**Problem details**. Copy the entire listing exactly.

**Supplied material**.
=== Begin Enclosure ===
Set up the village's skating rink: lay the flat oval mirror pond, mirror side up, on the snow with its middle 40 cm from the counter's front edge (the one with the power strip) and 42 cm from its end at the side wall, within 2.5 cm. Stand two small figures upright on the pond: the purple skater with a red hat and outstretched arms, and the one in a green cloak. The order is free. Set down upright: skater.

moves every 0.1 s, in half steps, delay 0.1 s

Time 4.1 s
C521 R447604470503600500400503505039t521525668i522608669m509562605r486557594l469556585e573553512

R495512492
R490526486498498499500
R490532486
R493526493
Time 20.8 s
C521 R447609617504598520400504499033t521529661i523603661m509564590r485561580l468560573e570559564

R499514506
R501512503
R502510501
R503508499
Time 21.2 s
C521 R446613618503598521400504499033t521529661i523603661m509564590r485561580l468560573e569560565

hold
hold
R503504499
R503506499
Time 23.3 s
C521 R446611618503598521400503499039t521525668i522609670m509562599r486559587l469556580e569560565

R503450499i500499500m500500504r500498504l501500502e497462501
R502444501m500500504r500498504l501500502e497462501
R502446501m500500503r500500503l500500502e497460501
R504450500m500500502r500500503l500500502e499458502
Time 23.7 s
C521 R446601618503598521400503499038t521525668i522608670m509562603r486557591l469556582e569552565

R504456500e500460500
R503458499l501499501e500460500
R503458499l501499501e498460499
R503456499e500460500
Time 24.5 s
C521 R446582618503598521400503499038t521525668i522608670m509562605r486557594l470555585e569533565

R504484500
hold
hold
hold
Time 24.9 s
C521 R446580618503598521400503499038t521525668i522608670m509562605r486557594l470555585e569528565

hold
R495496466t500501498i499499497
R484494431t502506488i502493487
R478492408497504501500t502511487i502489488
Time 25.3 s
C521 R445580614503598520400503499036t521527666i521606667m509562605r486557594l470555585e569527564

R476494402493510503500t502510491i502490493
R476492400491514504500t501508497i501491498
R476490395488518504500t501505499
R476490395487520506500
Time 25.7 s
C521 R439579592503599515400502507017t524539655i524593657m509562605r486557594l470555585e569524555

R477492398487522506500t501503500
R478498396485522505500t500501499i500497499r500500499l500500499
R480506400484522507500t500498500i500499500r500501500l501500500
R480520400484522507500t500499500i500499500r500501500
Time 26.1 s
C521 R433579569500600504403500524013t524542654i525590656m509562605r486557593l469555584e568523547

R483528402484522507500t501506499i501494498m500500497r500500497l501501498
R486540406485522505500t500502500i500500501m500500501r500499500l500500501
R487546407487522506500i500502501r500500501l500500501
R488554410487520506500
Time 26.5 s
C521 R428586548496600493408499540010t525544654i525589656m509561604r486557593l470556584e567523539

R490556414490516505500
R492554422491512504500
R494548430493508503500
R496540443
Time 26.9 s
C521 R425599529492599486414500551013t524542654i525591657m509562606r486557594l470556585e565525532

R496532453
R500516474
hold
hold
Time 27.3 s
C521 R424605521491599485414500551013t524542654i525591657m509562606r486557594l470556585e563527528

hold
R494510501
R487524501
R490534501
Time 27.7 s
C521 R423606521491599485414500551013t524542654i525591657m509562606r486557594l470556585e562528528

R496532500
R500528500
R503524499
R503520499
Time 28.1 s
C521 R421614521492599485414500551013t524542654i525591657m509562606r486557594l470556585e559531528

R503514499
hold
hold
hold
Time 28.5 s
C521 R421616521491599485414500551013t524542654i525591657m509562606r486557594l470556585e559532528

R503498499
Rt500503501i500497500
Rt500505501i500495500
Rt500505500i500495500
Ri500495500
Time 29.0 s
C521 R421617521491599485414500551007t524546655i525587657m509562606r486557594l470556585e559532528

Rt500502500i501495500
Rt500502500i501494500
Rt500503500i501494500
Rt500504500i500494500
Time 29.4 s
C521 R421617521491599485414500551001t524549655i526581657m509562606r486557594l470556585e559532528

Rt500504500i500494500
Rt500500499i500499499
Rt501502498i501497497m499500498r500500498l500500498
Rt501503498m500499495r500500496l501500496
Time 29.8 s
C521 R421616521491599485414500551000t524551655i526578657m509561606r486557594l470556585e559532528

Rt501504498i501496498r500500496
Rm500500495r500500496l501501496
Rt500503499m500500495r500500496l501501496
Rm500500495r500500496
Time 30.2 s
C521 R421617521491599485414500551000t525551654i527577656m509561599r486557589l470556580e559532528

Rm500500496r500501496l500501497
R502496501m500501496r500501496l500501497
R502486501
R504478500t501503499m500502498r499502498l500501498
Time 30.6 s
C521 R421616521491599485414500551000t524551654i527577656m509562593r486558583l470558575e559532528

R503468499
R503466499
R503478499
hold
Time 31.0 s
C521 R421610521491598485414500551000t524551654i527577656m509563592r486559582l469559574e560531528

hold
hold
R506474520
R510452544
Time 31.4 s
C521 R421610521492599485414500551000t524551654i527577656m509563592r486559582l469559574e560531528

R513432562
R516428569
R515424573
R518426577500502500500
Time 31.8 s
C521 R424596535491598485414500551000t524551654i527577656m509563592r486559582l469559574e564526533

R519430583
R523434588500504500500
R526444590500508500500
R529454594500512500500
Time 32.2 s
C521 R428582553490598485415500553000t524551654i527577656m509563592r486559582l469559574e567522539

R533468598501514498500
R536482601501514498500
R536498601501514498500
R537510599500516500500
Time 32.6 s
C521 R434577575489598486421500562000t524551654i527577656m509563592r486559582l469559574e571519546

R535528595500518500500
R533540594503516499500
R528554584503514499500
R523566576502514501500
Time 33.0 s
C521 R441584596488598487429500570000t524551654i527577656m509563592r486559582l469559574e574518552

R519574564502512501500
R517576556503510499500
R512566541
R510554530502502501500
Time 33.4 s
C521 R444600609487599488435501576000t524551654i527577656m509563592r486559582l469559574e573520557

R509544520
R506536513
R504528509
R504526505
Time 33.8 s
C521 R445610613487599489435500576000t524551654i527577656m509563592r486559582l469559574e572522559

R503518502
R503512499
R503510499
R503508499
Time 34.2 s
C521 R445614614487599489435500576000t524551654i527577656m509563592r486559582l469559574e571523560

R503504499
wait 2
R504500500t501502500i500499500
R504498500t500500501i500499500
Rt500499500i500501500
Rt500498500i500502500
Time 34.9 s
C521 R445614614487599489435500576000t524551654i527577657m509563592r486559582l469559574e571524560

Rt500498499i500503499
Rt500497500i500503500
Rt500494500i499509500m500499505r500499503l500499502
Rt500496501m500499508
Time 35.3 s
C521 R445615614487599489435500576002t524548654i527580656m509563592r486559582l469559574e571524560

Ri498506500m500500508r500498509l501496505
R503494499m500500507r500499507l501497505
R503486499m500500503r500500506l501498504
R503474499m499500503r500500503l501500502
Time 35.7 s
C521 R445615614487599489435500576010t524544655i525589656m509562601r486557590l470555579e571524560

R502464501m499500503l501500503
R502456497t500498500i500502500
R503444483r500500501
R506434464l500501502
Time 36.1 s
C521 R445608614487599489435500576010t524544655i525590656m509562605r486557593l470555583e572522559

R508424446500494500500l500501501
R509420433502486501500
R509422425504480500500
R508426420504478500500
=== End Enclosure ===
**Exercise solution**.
Set up the village's skating rink: lay the flat oval mirror pond, mirror side up, on the snow with its middle 40 cm from the counter's front edge (the one with the power strip) and 42 cm from its end at the side wall, within 2.5 cm. Stand two small figures upright on the pond: the purple skater with a red hat and outstretched arms, and the one in a green cloak. The order is free. Set down upright: skater.

moves every 0.1 s, in half steps, delay 0.1 s

Time 4.1 s
C521 R447604470503600500400503505039t521525668i522608669m509562605r486557594l469556585e573553512

R495512492
R490526486498498499500
R490532486
R493526493
Time 20.8 s
C521 R447609617504598520400504499033t521529661i523603661m509564590r485561580l468560573e570559564

R499514506
R501512503
R502510501
R503508499
Time 21.2 s
C521 R446613618503598521400504499033t521529661i523603661m509564590r485561580l468560573e569560565

hold
hold
R503504499
R503506499
Time 23.3 s
C521 R446611618503598521400503499039t521525668i522609670m509562599r486559587l469556580e569560565

R503450499i500499500m500500504r500498504l501500502e497462501
R502444501m500500504r500498504l501500502e497462501
R502446501m500500503r500500503l500500502e497460501
R504450500m500500502r500500503l500500502e499458502
Time 23.7 s
C521 R446601618503598521400503499038t521525668i522608670m509562603r486557591l469556582e569552565

R504456500e500460500
R503458499l501499501e500460500
R503458499l501499501e498460499
R503456499e500460500
Time 24.5 s
C521 R446582618503598521400503499038t521525668i522608670m509562605r486557594l470555585e569533565

R504484500
hold
hold
hold
Time 24.9 s
C521 R446580618503598521400503499038t521525668i522608670m509562605r486557594l470555585e569528565

hold
R495496466t500501498i499499497
R484494431t502506488i502493487
R478492408497504501500t502511487i502489488
Time 25.3 s
C521 R445580614503598520400503499036t521527666i521606667m509562605r486557594l470555585e569527564

R476494402493510503500t502510491i502490493
R476492400491514504500t501508497i501491498
R476490395488518504500t501505499
R476490395487520506500
Time 25.7 s
C521 R439579592503599515400502507017t524539655i524593657m509562605r486557594l470555585e569524555

R477492398487522506500t501503500
R478498396485522505500t500501499i500497499r500500499l500500499
R480506400484522507500t500498500i500499500r500501500l501500500
R480520400484522507500t500499500i500499500r500501500
Time 26.1 s
C521 R433579569500600504403500524013t524542654i525590656m509562605r486557593l469555584e568523547

R483528402484522507500t501506499i501494498m500500497r500500497l501501498
R486540406485522505500t500502500i500500501m500500501r500499500l500500501
R487546407487522506500i500502501r500500501l500500501
R488554410487520506500
Time 26.5 s
C521 R428586548496600493408499540010t525544654i525589656m509561604r486557593l470556584e567523539

R490556414490516505500
R492554422491512504500
R494548430493508503500
R496540443
Time 26.9 s
C521 R425599529492599486414500551013t524542654i525591657m509562606r486557594l470556585e565525532

R496532453
R500516474
hold
hold
Time 27.3 s
C521 R424605521491599485414500551013t524542654i525591657m509562606r486557594l470556585e563527528

hold
R494510501
R487524501
R490534501
Time 27.7 s
C521 R423606521491599485414500551013t524542654i525591657m509562606r486557594l470556585e562528528

R496532500
R500528500
R503524499
R503520499
Time 28.1 s
C521 R421614521492599485414500551013t524542654i525591657m509562606r486557594l470556585e559531528

R503514499
hold
hold
hold
Time 28.5 s
C521 R421616521491599485414500551013t524542654i525591657m509562606r486557594l470556585e559532528

R503498499
Rt500503501i500497500
Rt500505501i500495500
Rt500505500i500495500
Ri500495500
Time 29.0 s
C521 R421617521491599485414500551007t524546655i525587657m509562606r486557594l470556585e559532528

Rt500502500i501495500
Rt500502500i501494500
Rt500503500i501494500
Rt500504500i500494500
Time 29.4 s
C521 R421617521491599485414500551001t524549655i526581657m509562606r486557594l470556585e559532528

Rt500504500i500494500
Rt500500499i500499499
Rt501502498i501497497m499500498r500500498l500500498
Rt501503498m500499495r500500496l501500496
Time 29.8 s
C521 R421616521491599485414500551000t524551655i526578657m509561606r486557594l470556585e559532528

Rt501504498i501496498r500500496
Rm500500495r500500496l501501496
Rt500503499m500500495r500500496l501501496
Rm500500495r500500496
Time 30.2 s
C521 R421617521491599485414500551000t525551654i527577656m509561599r486557589l470556580e559532528

Rm500500496r500501496l500501497
R502496501m500501496r500501496l500501497
R502486501
R504478500t501503499m500502498r499502498l500501498
Time 30.6 s
C521 R421616521491599485414500551000t524551654i527577656m509562593r486558583l470558575e559532528

R503468499
R503466499
R503478499
hold
Time 31.0 s
C521 R421610521491598485414500551000t524551654i527577656m509563592r486559582l469559574e560531528

hold
hold
R506474520
R510452544
Time 31.4 s
C521 R421610521492599485414500551000t524551654i527577656m509563592r486559582l469559574e560531528

R513432562
R516428569
R515424573
R518426577500502500500
Time 31.8 s
C521 R424596535491598485414500551000t524551654i527577656m509563592r486559582l469559574e564526533

R519430583
R523434588500504500500
R526444590500508500500
R529454594500512500500
Time 32.2 s
C521 R428582553490598485415500553000t524551654i527577656m509563592r486559582l469559574e567522539

R533468598501514498500
R536482601501514498500
R536498601501514498500
R537510599500516500500
Time 32.6 s
C521 R434577575489598486421500562000t524551654i527577656m509563592r486559582l469559574e571519546

R535528595500518500500
R533540594503516499500
R528554584503514499500
R523566576502514501500
Time 33.0 s
C521 R441584596488598487429500570000t524551654i527577656m509563592r486559582l469559574e574518552

R519574564502512501500
R517576556503510499500
R512566541
R510554530502502501500
Time 33.4 s
C521 R444600609487599488435501576000t524551654i527577656m509563592r486559582l469559574e573520557

R509544520
R506536513
R504528509
R504526505
Time 33.8 s
C521 R445610613487599489435500576000t524551654i527577656m509563592r486559582l469559574e572522559

R503518502
R503512499
R503510499
R503508499
Time 34.2 s
C521 R445614614487599489435500576000t524551654i527577656m509563592r486559582l469559574e571523560

R503504499
wait 2
R504500500t501502500i500499500
R504498500t500500501i500499500
Rt500499500i500501500
Rt500498500i500502500
Time 34.9 s
C521 R445614614487599489435500576000t524551654i527577657m509563592r486559582l469559574e571524560

Rt500498499i500503499
Rt500497500i500503500
Rt500494500i499509500m500499505r500499503l500499502
Rt500496501m500499508
Time 35.3 s
C521 R445615614487599489435500576002t524548654i527580656m509563592r486559582l469559574e571524560

Ri498506500m500500508r500498509l501496505
R503494499m500500507r500499507l501497505
R503486499m500500503r500500506l501498504
R503474499m499500503r500500503l501500502
Time 35.7 s
C521 R445615614487599489435500576010t524544655i525589656m509562601r486557590l470555579e571524560

R502464501m499500503l501500503
R502456497t500498500i500502500
R503444483r500500501
R506434464l500501502
Time 36.1 s
C521 R445608614487599489435500576010t524544655i525590656m509562605r486557593l470555583e572522559

R508424446500494500500l500501501
R509420433502486501500
R509422425504480500500
R508426420504478500500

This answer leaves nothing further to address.